In terms of studies into causality extraction that assumed an application, Hassanzadeh et al. attempted to detect causalities in phrase pairs to use causalities for the IBM Scenario Planning Advisor [12]. They proposed a BERT-based method, and it outperformed other methods. In addition, Hassanzadeh et al. proposed a causal knowledge extraction system [13] that has functions, i.e., cause–effect pairs search, evidence search, causal analysis, and mind map creation. Hashimoto et al. proposed a method to detect causalities from phrase pairs in order to predict future scenarios [14], and Heindorf et al. constructed a causal net using a method based on bootstrapping [15], and they evaluated their causal net using human assessment and question answering processes. Izumi et al. extracted causalities using syntactic patterns and a machine learning method to construct causal chains [16] using word2vec and cosine similarities. Sakaji et al. extracted rare causalities from Japanese financial statement summaries based on probabilities of occurrence of cause and effect [17]. They aim to find investment opportunities using rare causalities. Thus, in this study, we also extract causalities for use as applications for companies, e.g., financial institutions.

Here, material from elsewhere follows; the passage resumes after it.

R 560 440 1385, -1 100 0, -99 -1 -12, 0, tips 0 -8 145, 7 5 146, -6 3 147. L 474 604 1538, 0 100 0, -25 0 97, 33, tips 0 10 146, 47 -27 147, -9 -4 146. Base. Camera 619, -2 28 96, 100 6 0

Several studies have investigated the detection of causal knowledge from phrase pairs. For example, Bethard et al. proposed a method to classify verb pairs with causal relationships [18] using a SVM for classification. In their study, they considered both syntactic and semantic features. Do et al. proposed a minimally supervised method to identify causal relationships between events in context [19]; however, their method only detects causalities, leaving the extraction of phrases that represent causality to another method. Thus, the focus of their study differs from our focus.

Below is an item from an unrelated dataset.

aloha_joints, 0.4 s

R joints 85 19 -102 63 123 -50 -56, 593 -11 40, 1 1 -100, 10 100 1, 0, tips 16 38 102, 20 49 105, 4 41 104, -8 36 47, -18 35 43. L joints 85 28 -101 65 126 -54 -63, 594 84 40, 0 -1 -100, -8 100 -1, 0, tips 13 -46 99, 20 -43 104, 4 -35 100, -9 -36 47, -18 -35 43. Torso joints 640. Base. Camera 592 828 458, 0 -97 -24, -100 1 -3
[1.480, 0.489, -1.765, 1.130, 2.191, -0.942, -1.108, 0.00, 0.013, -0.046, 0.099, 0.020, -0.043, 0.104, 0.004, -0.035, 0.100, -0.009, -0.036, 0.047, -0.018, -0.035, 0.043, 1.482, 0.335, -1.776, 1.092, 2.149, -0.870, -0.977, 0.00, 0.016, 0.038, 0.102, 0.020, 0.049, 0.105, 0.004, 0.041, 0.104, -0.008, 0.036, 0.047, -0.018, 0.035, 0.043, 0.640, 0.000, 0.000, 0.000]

Note these previous studies targeted a single language, especially English; thus, it is unknown if the corresponding methods can be used to extract causalities from text data in other languages. In contrast, the proposed model can extract causalities in any language supported by universal dependencies. In addition, there are few mentions of the nested causalities above studies, which indicates that our target task is challenging.

3 Tagging Causality

In reference to the literature, we define causalities in text data as cause expression and effect expression pairs [20]. Here, “reason” and “cause” are treated as equal because it is too difficult to distinguish these meanings. In addition, we focus on cause and effect expressions connected via clue expressions. Here, a clue expression is an expression that helps us detect both cause and effect expressions. For example, “because,” “due to,” and “as” are clue expressions in English. We must consider clue expressions to extract cause and effect expressions because the proposed model targets nested causalities. Using clue expressions, we can effectively detect which cause corresponds to which effect. For example, in Table 1, we can detect two causalities using two clue expressions, i.e., “as” and “from.” In this case, the cause expression “weaker-than-expected data on Chicago-area manufacturing offset gains from positive news about General Motors Corp.” corresponds to an effect expression “U.S. stocks ended lower on Friday in a volatile trading session,” and this cause–effect expression pair is connected by the “as” clue expression. In addition, the cause expression “positive news about General Motors Corp.” corresponds to the effect expression “weaker-than-expected data on Chicago-area manufacturing offset gains,” and this cause–effect expression pair is connected by the “from” clue expression. Therefore, for this task, we input the clue expressions to the causality extraction model to extract nested causalities. In this research, we define nested causality in comparison to FinCausal as follows.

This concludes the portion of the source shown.